To resolve entities on emr-serverless:

$ stardog entity-resolution resolve myDB "select * 
{  
  ?person a :Person ;
  :given_name ?given_name ;
  :surname ?surname ;
  :date_of_birth ?date_of_birth;
  :phone_number ?phone_number ;
  :age ?age .
  ?address a :Address ;
     :street_number ?street_number ;
     :address_1 ?address_1 ;
     :address_2 ?address_2 ;
     :suburb ?suburb ;
     :postcode ?postcode ;
     :state ?state .
}" person test:myTargetNamedGraph --compute <path-to>/emr-serverless-config.properties

To include match score in the output:

$ stardog entity-resolution resolve myDatabase "select * 
{  
  ?person a :Person ;
  :given_name ?given_name ;
  :surname ?surname ;
  :date_of_birth ?date_of_birth;
  :phone_number ?phone_number ;
  :age ?age .
  ?address a :Address ;
     :street_number ?street_number ;
     :address_1 ?address_1 ;
     :address_2 ?address_2 ;
     :suburb ?suburb ;
     :postcode ?postcode ;
     :state ?state .
}" person test:myTargetNamedGraph --compute myDatabricksExternalComputeDatasource --include-score true

Spark Job details

As discussed in various sections like Overview, How it Works, and Architecture, Stardog creates a new Spark job for each executed external compute-supported operation. This section describes the details around the Spark job.

The name of the Spark job will be of the format: Stardog<OperationName>-<Database><Timestamp>
E.g., StardogEntityResolution-MyDB11668700425701, in this example, EntityResolution is the operation name, MyDB is the name of the database, and 11668700425701 is the timestamp when Stardog created this job.

The external compute platform will list the Spark jobs created by Stardog under their workflow/jobs management. E.g. in the case of Databricks, these jobs are visible under the workflows as shown:

spark jobs
Each Spark job created by the Stardog will have only one task with the same name as that of the job. For E.g., in case of Databricks, the task is visible under the job as shown:

spark task


Similarly, the EMR Studio shows the entity resolution jobs. emrserverless jobs list

emrserverless er job



Stardog converts the Entity Resolution configuration like database name, query, iri field name, target named graph and Stardog details into job parameters and passes these parameters to the Spark job at runtime.

List of job parameters:

parameter name Description
stardog.server Stardog server URL from where external compute operation is triggered.
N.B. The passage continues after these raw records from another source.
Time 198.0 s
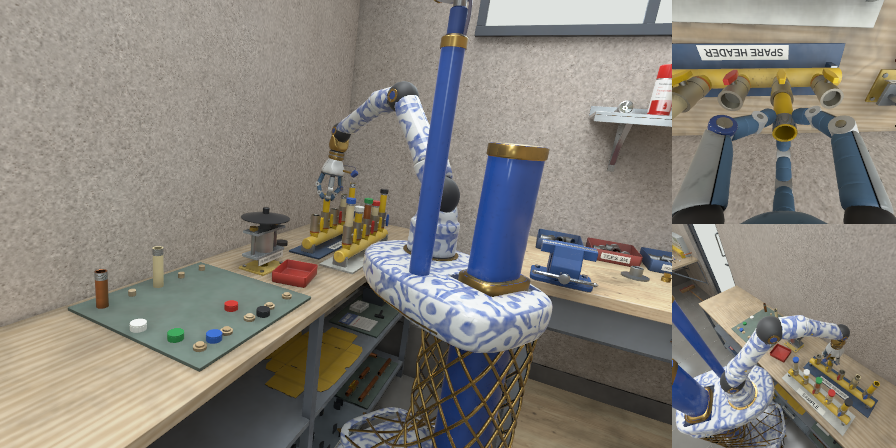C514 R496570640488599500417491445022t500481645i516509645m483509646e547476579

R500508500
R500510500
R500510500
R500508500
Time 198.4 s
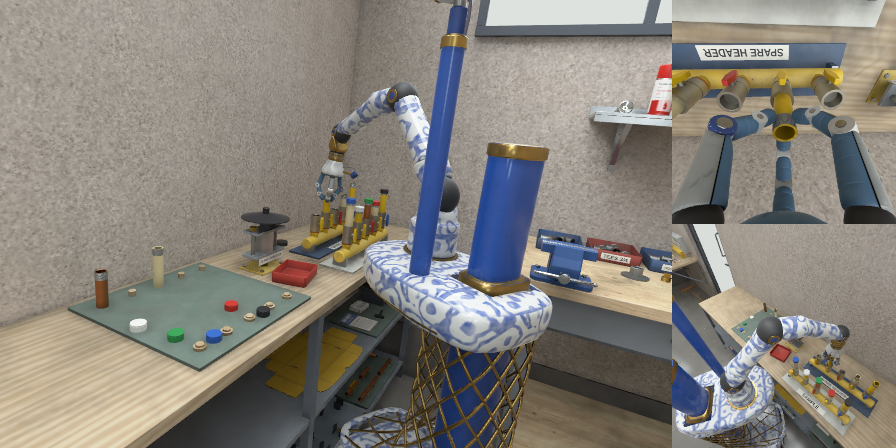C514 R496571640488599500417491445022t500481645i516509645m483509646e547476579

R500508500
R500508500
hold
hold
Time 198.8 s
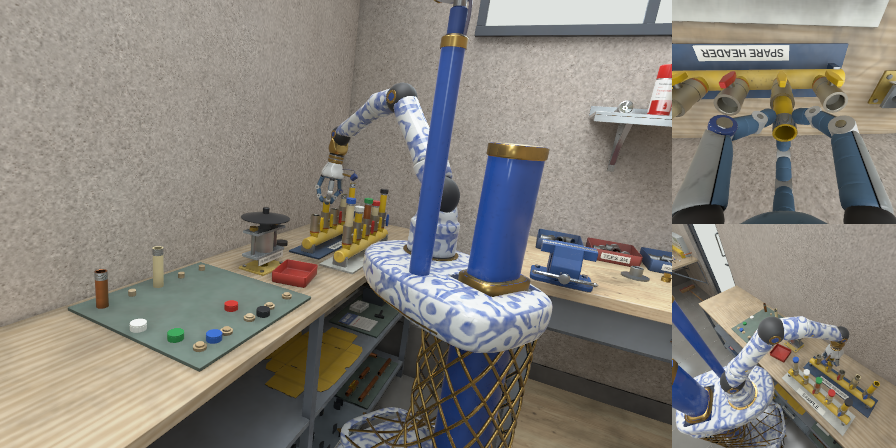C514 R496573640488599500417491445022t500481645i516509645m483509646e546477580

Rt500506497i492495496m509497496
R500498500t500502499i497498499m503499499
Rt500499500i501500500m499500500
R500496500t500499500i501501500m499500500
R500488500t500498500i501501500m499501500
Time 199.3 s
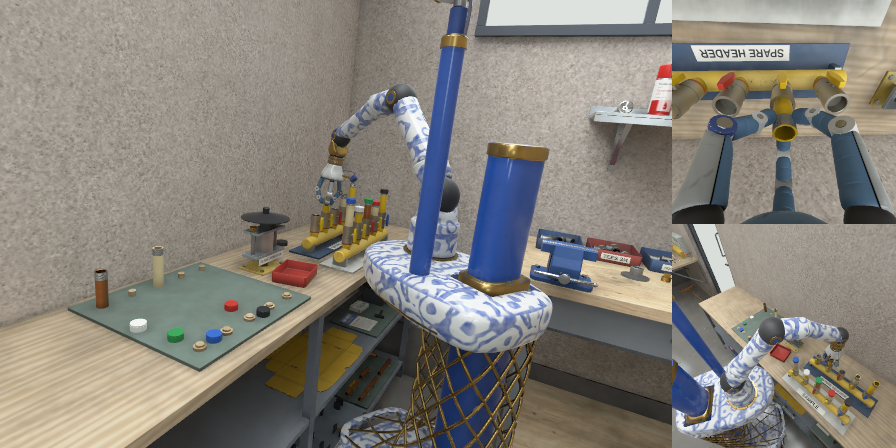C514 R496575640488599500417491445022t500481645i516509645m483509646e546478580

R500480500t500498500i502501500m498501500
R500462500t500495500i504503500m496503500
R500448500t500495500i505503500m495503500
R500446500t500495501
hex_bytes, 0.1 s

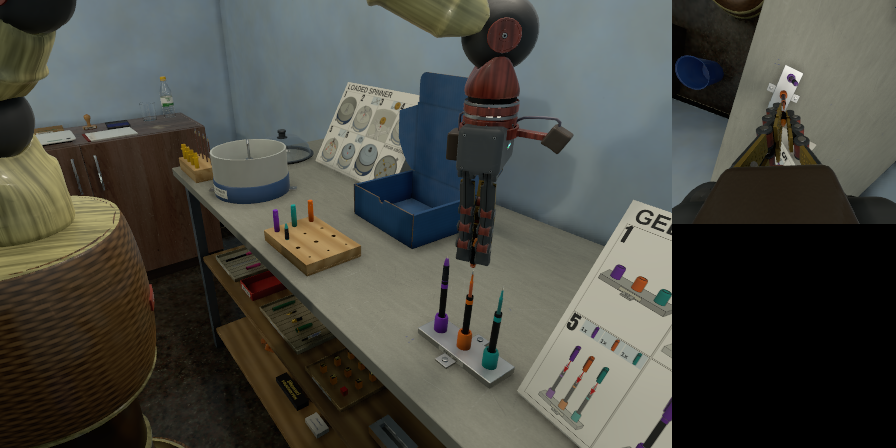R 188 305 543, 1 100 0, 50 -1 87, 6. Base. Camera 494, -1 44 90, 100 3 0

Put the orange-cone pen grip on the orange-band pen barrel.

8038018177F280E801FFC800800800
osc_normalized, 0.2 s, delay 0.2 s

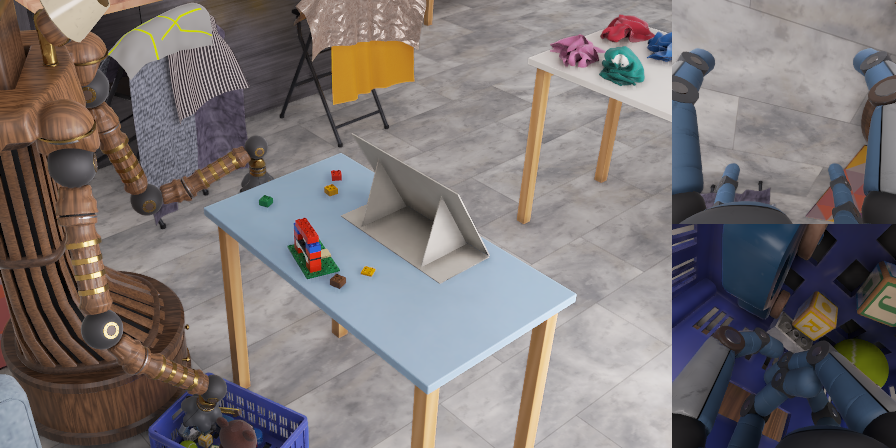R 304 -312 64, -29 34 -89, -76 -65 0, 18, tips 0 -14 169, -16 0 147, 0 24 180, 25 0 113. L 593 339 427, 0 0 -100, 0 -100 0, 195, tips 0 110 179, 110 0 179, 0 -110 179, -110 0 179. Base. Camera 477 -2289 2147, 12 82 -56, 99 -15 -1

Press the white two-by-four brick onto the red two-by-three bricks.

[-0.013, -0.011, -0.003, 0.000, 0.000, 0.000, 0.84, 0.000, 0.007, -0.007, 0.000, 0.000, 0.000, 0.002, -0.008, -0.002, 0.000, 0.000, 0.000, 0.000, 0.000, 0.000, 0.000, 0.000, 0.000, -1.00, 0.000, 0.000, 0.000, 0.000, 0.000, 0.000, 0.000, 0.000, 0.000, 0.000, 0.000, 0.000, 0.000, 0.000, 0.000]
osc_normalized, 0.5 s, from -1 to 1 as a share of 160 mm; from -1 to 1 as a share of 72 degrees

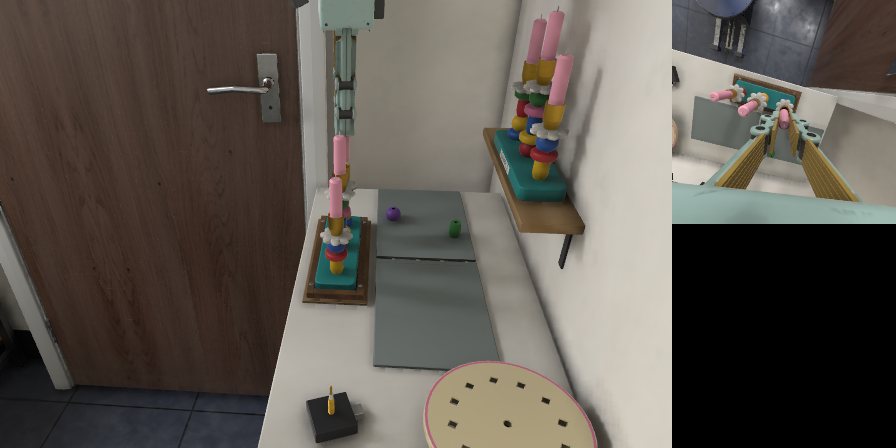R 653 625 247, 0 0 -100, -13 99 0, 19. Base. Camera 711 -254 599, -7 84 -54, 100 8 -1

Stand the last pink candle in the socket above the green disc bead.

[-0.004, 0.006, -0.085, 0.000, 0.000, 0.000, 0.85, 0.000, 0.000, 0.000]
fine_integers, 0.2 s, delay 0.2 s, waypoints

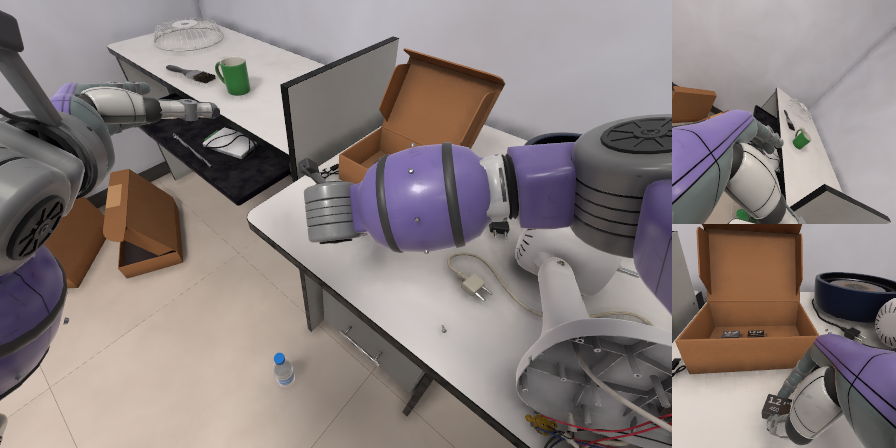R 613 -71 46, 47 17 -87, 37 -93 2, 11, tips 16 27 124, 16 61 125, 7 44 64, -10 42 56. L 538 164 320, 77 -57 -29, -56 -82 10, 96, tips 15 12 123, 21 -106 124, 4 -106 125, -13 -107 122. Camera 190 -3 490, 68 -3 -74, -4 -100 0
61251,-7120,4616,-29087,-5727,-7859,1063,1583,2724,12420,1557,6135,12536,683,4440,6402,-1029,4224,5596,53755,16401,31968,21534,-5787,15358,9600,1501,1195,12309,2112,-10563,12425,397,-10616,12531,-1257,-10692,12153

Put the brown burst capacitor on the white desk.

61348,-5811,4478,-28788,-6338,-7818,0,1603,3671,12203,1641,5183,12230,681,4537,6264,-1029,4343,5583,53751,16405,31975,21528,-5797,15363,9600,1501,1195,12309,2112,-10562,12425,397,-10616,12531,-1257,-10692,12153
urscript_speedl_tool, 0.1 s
The Spark job will connect back to this URL to write the results.
stardog.username Stardog user who has triggered the external compute operation.
Spark job will use this user name to authenticate into the Stardog server.
stardog.password Auth token of the Stardog user who has triggered the external compute operation.
Stardog encrypts this token while passing this parameter over a secured REST HTTPS call.
The Spark job will use this auth token to authenticate into the Stardog server.
stardog.database Stardog Database name. The Spark job will connect to this database to fetch the entities and write back the entity resolution results.
stardog.er.query SPARQL query, which gets executed on Stardog. This query will fetch triples of the entity to resolve.
stardog.er.iri.field.name IRI field name in the SPARQL query results represents the entity to resolve.
stardog.er.target.named.graph The Spark job will write the entity resolution results to this named graph.
stardog.er.edge.label Type of the edge. Spark job will create an edge of this type in the output to link the duplicate entities. If not provided, it will generate an edge of type tag:stardog:api:entityMatch.
stardog.er.include.score Include the score in the entity resolution output. If not provided, the result will not include the score.
stardog.er.similarity.threshold Two entities with a similarity score of more than this value will be considered duplicates. The value should be in the range of 0 to 1.
stardog.er.dataset.partition Refer to spark-docs. Set this value to partition the dataset for ER pipeline.